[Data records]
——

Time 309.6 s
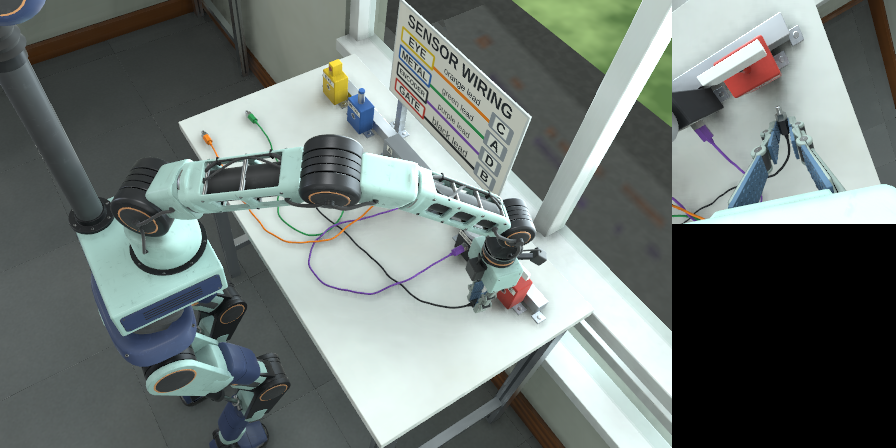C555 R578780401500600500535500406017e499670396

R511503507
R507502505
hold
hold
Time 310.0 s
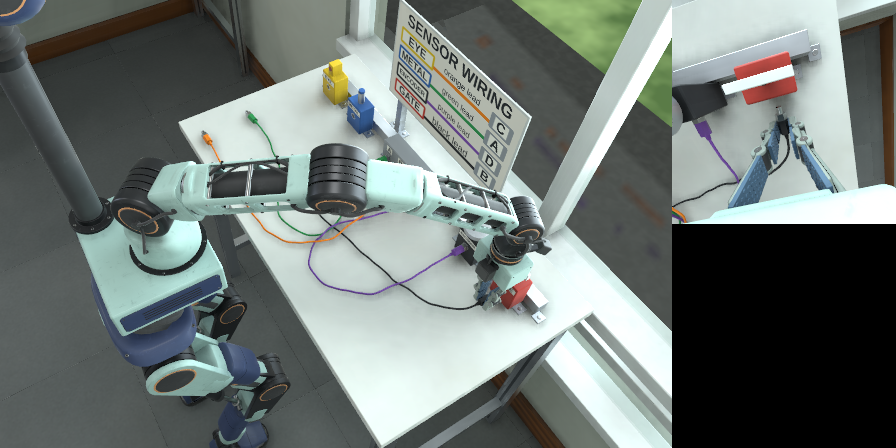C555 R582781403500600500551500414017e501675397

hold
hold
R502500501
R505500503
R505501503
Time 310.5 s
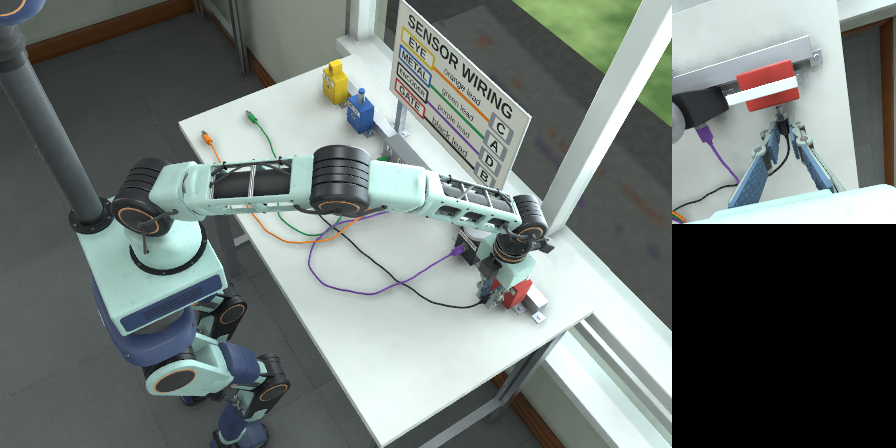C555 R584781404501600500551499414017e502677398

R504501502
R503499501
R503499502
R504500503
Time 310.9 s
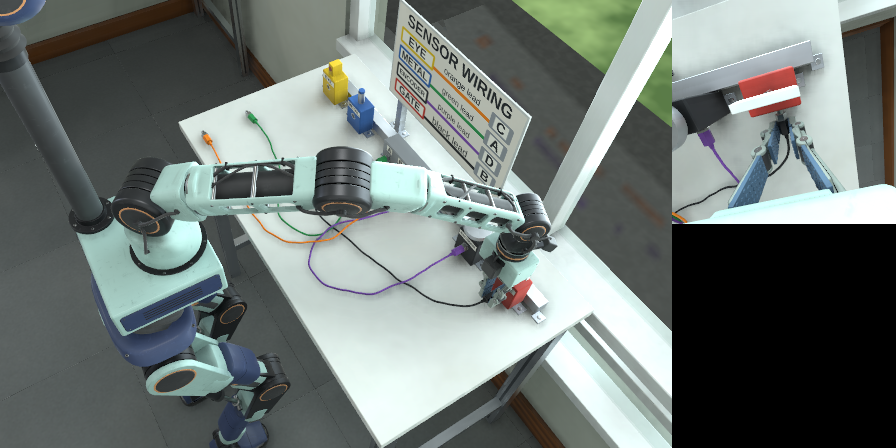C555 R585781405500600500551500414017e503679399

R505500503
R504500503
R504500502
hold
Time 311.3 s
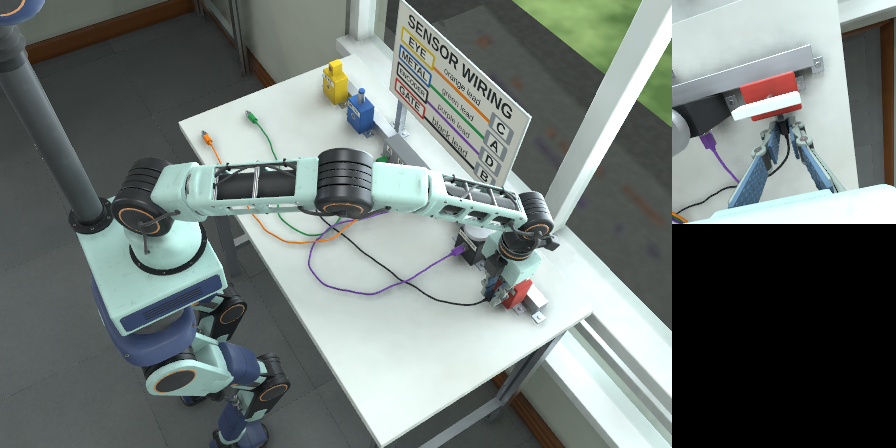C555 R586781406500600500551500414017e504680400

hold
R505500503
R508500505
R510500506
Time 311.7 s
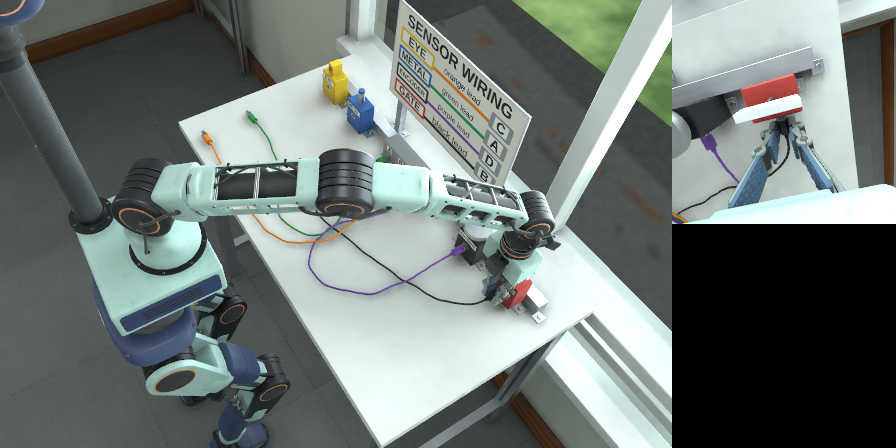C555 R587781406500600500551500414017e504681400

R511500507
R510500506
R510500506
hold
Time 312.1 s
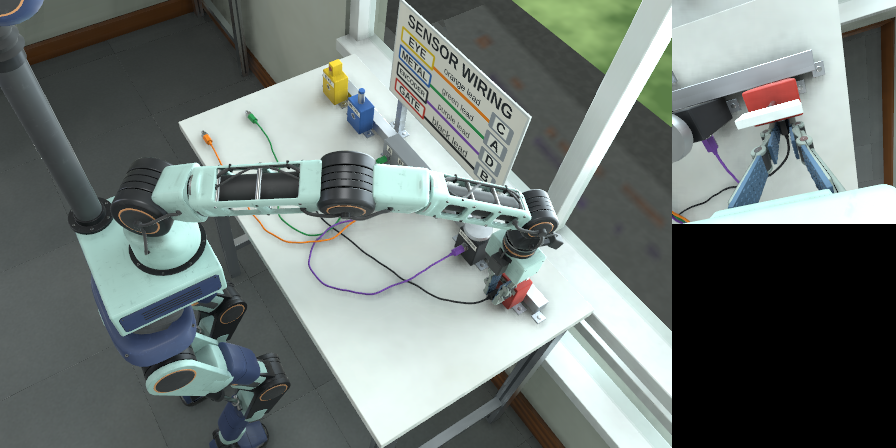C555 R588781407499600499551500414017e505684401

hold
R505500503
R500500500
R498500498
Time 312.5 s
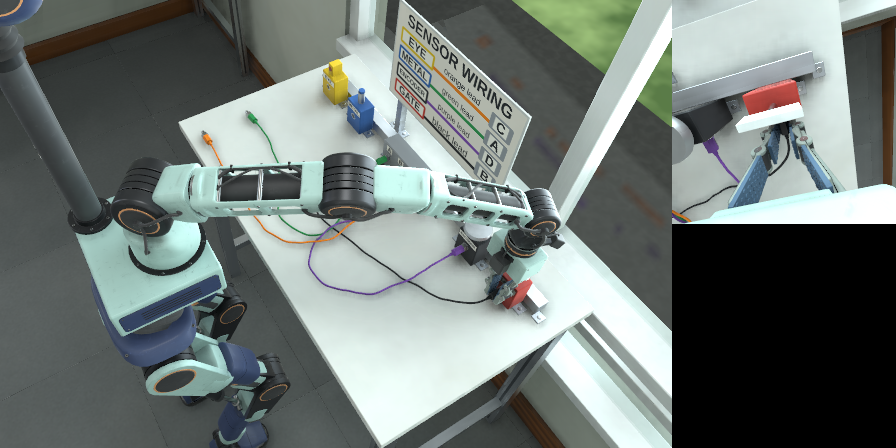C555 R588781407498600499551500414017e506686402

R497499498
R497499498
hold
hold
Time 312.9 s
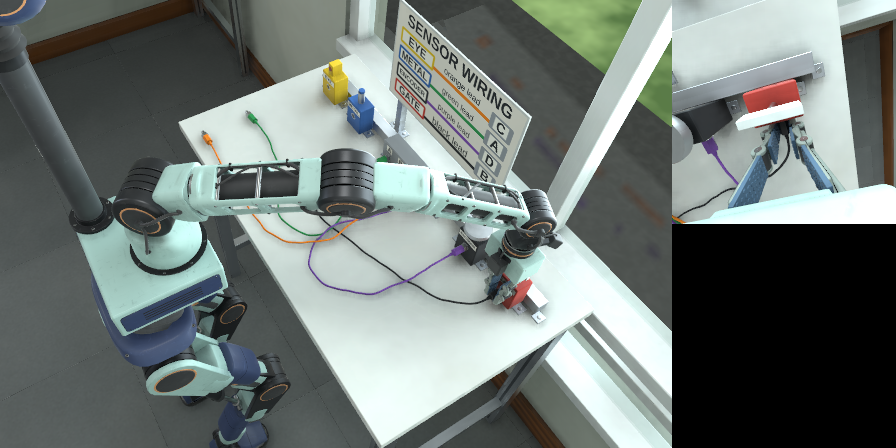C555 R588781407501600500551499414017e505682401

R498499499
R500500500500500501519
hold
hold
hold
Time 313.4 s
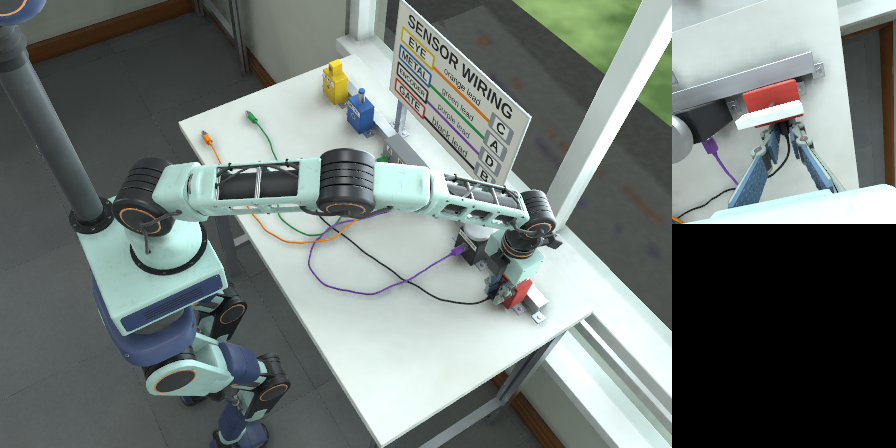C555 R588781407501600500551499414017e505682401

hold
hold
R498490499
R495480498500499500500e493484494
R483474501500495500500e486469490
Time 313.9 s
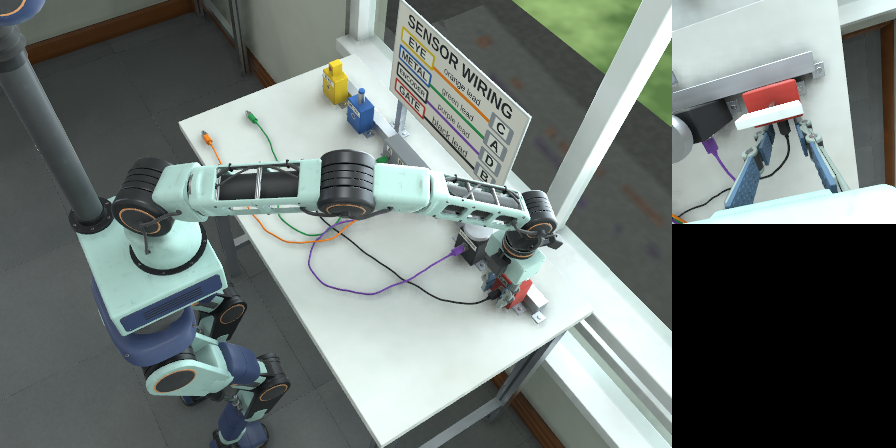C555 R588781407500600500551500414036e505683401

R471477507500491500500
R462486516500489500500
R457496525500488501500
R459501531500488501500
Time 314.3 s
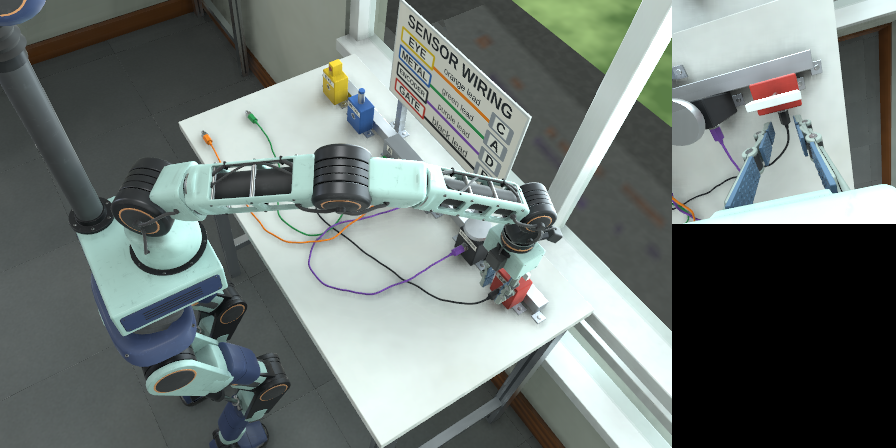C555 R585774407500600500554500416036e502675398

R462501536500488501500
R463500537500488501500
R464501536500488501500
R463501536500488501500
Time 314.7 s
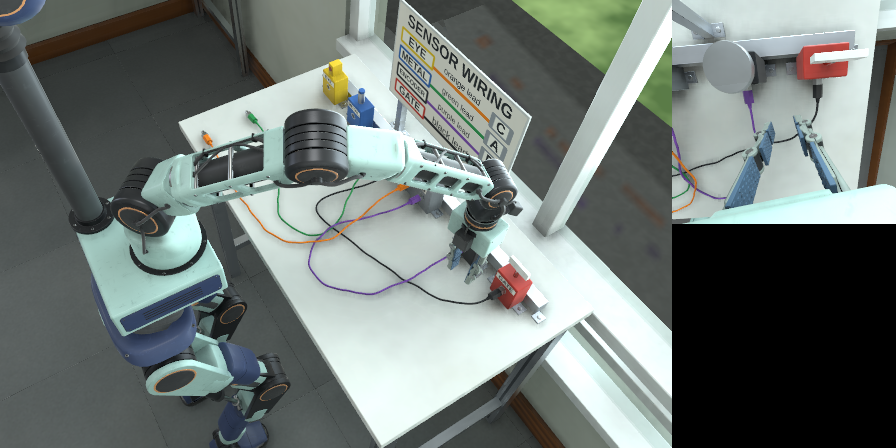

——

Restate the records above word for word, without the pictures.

Time 309.6 s
C555 R578780401500600500535500406017e499670396

R511503507
R507502505
hold
hold
Time 310.0 s
C555 R582781403500600500551500414017e501675397

hold
hold
R502500501
R505500503
R505501503
Time 310.5 s
C555 R584781404501600500551499414017e502677398

R504501502
R503499501
R503499502
R504500503
Time 310.9 s
C555 R585781405500600500551500414017e503679399

R505500503
R504500503
R504500502
hold
Time 311.3 s
C555 R586781406500600500551500414017e504680400

hold
R505500503
R508500505
R510500506
Time 311.7 s
C555 R587781406500600500551500414017e504681400

R511500507
R510500506
R510500506
hold
Time 312.1 s
C555 R588781407499600499551500414017e505684401

hold
R505500503
R500500500
R498500498
Time 312.5 s
C555 R588781407498600499551500414017e506686402

R497499498
R497499498
hold
hold
Time 312.9 s
C555 R588781407501600500551499414017e505682401

R498499499
R500500500500500501519
hold
hold
hold
Time 313.4 s
C555 R588781407501600500551499414017e505682401

hold
hold
R498490499
R495480498500499500500e493484494
R483474501500495500500e486469490
Time 313.9 s
C555 R588781407500600500551500414036e505683401

R471477507500491500500
R462486516500489500500
R457496525500488501500
R459501531500488501500
Time 314.3 s
C555 R585774407500600500554500416036e502675398

R462501536500488501500
R463500537500488501500
R464501536500488501500
R463501536500488501500
Time 314.7 s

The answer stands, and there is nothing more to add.